Checks Before Moving On

  • symptom_first: urgent alerts map to SLO burn or direct user-visible impact.
  • health_model: component and dependency signals aggregate into critical-journey and workload health states.
  • causal_context: telemetry includes dependency, correlation, version/change, and saturation context.
  • fault_domain_context: telemetry can separate impact by location, deployment unit, partition, shard, tenant, or deployment stage where those domains exist.
  • dashboard_scan: the first dashboard view shows user impact quickly and supports drill-down by scope, fault domain, dependency, change, and recovery state.
  • metric_definition: user-facing metrics define unit, source, labels, threshold/window, and missing-signal behavior.
  • missing_signal_behavior: missing samples and zero values are distinguishable where that difference changes health.
  • gap_semantics: telemetry gaps state whether they can be backfilled, remain permanent, or require alternate evidence for audits, alerts, autoscaling, and incident review.
  • telemetry_consumers: alerts, automation, reports, and control loops that consume each critical metric have missing or underreported data behavior.
  • telemetry_pipeline: collection, source validation and isolation, processing, redaction/sampling, routing, validation lookup cache and capacity, sink validation and isolation, backpressure, and drop behavior are defined.
  • telemetry_volume_budget: high-volume telemetry has rate, burst, cardinality, quota, and noise-rollback controls before rollout.
  • suppression_guard: maintenance or noisy-change alert suppression names owner, expiry, replacement coverage, and residual blind spot.
  • operational_channel_health: status, support, escalation, and responder tools have health signals and an alternate path when they depend on the affected system.
  • security_detection_map: threat-driven detections connect abuse case, data source, signal, effective enablement or coverage check, freshness or normalization lag, owner, severity, and response route.
  • alert_rule_definition: urgent alerts define expression or symptom, window, labels, severity, owner, annotations, runbook, and expected noise behavior.
  • runbook_link: every urgent alert has a runbook with impact check, mitigation, fallback, and verification.
  • privacy_check: sensitive data handling is defined for logs, traces, labels, and events.
  • debug_path: dashboards answer impact, scope, cause candidates, recent changes, and recovery state.
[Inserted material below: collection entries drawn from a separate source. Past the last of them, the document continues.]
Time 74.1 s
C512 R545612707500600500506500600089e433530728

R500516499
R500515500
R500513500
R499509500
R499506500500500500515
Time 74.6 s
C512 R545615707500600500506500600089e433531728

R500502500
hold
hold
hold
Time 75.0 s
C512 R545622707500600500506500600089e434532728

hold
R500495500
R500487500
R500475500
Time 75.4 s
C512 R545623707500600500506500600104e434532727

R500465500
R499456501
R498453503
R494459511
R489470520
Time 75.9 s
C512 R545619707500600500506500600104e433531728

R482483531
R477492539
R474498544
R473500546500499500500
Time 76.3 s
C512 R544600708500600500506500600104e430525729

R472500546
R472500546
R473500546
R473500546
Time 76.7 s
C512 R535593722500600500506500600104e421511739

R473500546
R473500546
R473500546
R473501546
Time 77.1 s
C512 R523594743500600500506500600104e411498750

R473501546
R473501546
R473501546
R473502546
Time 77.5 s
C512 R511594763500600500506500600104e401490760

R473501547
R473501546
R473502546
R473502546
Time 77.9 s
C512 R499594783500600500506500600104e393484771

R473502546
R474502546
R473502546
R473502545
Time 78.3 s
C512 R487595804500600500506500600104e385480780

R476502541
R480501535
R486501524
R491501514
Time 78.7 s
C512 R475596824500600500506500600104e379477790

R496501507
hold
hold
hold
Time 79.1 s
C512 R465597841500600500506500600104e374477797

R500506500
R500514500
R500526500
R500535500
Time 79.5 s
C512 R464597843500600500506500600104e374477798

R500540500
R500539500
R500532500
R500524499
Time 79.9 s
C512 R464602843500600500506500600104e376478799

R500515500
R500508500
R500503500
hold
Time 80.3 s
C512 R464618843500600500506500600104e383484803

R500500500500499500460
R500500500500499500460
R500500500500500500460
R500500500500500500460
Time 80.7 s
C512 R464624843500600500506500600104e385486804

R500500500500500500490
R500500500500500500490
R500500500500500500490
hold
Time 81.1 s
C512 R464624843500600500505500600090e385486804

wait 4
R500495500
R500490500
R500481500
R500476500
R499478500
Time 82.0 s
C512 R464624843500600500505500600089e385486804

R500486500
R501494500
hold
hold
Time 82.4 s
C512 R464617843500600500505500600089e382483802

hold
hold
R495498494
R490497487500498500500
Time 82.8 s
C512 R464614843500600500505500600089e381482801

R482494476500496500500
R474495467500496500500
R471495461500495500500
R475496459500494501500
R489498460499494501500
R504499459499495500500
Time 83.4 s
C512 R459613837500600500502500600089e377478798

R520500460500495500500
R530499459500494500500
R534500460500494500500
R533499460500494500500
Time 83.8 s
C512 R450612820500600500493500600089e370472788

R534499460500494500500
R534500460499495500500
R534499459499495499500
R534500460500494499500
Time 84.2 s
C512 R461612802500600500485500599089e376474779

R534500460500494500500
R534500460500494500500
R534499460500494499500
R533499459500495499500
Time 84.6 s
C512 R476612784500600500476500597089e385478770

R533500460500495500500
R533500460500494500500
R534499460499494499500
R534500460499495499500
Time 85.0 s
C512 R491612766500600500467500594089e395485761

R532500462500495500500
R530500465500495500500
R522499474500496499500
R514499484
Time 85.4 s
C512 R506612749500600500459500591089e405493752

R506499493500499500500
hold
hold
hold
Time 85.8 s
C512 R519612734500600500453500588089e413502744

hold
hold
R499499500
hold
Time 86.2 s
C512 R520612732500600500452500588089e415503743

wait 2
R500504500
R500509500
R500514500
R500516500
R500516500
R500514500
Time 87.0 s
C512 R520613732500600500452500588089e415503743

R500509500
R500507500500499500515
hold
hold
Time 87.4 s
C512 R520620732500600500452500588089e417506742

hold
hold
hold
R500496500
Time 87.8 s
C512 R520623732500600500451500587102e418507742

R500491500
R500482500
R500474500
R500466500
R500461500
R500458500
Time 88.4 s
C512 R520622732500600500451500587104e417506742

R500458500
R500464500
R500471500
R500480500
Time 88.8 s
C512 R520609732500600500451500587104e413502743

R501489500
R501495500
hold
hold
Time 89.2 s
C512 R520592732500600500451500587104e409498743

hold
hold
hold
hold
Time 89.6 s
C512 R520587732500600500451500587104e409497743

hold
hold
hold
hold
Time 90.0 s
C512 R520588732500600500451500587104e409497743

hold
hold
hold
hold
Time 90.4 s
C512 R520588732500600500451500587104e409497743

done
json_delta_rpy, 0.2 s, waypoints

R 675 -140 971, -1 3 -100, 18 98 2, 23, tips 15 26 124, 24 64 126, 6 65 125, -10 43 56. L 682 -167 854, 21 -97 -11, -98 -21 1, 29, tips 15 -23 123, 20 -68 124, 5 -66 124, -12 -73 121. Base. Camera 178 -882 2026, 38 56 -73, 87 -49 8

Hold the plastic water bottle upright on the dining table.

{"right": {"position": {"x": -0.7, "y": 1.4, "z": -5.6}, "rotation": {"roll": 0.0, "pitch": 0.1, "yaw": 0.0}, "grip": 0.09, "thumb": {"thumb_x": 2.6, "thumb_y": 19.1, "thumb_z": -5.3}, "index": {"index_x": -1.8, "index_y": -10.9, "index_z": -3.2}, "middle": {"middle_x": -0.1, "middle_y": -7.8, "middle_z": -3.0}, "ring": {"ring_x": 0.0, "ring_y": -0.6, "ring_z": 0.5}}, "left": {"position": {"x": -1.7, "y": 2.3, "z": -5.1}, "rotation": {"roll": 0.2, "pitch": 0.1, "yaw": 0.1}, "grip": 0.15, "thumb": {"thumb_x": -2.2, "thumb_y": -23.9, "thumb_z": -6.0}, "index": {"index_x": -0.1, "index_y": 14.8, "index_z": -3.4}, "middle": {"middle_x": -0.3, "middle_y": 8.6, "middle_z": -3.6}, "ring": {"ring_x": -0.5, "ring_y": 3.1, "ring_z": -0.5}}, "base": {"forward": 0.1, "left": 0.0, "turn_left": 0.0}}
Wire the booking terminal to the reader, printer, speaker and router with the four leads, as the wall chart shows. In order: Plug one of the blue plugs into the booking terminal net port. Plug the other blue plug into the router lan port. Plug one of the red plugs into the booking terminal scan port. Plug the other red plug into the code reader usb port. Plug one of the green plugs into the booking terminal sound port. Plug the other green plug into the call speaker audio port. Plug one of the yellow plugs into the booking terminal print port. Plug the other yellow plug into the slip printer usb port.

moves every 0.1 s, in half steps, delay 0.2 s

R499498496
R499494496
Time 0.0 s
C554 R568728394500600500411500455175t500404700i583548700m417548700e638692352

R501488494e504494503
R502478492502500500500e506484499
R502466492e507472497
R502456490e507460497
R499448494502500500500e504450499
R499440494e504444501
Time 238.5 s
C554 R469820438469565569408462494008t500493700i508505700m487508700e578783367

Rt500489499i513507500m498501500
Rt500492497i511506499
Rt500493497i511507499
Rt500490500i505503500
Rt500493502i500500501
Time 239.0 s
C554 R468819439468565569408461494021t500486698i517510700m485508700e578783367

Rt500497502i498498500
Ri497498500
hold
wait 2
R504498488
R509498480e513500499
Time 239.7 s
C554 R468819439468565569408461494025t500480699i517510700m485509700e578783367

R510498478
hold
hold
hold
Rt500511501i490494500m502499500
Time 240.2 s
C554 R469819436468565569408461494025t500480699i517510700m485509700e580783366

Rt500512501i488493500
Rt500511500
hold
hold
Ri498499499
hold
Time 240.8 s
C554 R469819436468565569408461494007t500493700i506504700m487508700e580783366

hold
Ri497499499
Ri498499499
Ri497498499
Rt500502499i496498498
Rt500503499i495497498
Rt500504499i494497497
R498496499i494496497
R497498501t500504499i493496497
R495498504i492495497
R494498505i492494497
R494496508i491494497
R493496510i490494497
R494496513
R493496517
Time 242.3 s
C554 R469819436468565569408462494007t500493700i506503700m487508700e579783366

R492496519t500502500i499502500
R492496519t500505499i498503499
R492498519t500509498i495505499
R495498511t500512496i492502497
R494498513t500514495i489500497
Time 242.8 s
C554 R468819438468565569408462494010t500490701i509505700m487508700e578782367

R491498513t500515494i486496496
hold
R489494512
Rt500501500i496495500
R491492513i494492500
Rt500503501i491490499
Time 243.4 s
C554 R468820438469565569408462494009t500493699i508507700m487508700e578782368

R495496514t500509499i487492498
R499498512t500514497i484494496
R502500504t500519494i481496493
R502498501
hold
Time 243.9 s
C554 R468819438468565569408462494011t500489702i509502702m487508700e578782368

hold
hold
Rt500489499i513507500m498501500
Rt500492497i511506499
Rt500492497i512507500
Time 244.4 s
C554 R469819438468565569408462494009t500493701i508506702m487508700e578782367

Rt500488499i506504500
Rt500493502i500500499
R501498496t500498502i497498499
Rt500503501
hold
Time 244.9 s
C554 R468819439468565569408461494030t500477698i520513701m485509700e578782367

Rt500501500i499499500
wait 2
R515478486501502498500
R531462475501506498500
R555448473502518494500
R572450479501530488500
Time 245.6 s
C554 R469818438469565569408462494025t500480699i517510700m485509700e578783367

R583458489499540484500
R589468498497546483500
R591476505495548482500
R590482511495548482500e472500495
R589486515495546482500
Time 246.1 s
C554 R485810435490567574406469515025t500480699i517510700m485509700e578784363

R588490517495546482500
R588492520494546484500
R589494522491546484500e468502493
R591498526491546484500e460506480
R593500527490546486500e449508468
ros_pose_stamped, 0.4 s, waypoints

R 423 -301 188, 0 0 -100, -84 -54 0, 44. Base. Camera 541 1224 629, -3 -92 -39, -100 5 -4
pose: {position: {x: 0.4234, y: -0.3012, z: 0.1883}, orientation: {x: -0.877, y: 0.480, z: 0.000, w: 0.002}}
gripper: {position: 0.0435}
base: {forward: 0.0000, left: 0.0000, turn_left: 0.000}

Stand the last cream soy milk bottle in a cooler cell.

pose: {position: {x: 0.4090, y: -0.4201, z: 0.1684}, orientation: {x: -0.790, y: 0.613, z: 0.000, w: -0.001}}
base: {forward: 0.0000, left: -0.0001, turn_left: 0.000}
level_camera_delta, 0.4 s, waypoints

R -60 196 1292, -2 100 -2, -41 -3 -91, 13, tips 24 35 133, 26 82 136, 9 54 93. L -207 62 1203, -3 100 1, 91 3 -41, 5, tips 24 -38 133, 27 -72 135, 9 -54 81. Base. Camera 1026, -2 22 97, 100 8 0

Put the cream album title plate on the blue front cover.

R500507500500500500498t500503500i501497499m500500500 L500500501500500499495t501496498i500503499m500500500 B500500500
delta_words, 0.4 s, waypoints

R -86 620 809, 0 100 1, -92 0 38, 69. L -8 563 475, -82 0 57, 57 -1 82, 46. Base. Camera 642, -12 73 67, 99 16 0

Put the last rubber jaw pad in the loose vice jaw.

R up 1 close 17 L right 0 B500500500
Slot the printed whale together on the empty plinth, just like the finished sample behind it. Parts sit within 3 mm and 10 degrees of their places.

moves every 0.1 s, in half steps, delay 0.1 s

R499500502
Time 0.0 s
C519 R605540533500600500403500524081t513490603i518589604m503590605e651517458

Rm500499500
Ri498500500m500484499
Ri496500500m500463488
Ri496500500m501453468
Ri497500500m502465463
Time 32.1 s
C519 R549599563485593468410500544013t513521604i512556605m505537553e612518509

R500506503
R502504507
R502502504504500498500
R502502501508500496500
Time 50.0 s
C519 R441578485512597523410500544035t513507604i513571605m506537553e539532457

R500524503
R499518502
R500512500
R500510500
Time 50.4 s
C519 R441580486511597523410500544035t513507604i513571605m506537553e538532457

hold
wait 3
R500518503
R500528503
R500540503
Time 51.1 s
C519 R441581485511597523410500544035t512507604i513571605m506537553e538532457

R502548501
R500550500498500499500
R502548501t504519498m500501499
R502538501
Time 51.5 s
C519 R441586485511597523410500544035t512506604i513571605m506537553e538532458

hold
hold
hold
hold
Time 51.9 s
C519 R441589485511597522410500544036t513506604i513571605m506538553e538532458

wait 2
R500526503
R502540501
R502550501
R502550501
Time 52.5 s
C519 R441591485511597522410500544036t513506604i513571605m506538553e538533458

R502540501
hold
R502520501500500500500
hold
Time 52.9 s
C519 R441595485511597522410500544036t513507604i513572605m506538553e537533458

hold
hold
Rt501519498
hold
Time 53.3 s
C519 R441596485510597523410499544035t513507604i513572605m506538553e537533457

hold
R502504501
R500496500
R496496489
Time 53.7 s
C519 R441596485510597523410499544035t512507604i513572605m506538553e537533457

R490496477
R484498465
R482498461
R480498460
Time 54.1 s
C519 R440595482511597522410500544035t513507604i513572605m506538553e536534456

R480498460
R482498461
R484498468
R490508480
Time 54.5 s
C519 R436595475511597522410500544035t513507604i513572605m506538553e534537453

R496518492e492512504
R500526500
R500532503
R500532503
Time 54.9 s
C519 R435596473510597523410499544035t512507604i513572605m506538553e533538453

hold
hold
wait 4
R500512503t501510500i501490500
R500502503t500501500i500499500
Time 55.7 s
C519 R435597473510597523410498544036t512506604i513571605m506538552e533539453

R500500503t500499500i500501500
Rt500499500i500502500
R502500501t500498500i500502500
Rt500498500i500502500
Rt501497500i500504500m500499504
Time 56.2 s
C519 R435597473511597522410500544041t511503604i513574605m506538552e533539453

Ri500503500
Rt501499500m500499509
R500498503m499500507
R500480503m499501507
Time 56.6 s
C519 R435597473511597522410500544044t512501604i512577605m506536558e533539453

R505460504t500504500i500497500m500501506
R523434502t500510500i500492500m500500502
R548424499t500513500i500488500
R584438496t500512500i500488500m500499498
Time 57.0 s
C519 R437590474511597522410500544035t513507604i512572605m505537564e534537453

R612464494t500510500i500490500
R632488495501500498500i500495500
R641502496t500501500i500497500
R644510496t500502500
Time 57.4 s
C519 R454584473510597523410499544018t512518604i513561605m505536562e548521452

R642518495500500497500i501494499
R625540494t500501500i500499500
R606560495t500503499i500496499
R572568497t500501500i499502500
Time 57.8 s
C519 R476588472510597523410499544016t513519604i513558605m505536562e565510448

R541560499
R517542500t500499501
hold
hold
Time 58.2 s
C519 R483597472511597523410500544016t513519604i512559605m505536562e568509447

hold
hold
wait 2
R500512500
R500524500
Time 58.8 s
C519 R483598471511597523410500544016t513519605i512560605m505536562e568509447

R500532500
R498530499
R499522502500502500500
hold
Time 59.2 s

Red Flags - Stop And Rework

  • Dashboards start from whatever the platform emits instead of user journeys.
  • Every dependency error triggers an urgent alert even when retries hide user impact.
  • Logs contain sensitive data or unbounded high-cardinality fields without controls.
  • A telemetry change can emit enough logs, spans, or events to exhaust quota, drop unrelated signals, or create billing impact without a rollback or exclusion path.
  • Alerts have no runbook or response path.
  • Alert rules omit owner, window, labels, annotations, or expected noise behavior.
  • Monitoring records abnormal behavior but no alert, escalation, or support signal reaches the owning team.
  • Telemetry pipelines drop, sample, or backpressure data without an explicit impact on health signals.
  • Metrics show averages only and hide tail latency or saturation.

Common Mistakes

Mistake Correction
Collecting everything Collect signals that answer operational questions.
Urgent alerts on causes Alert on symptoms; use causes for debugging.
Ignoring changes Add deployment, config, and feature markers.
Logging prose Use stable structured fields.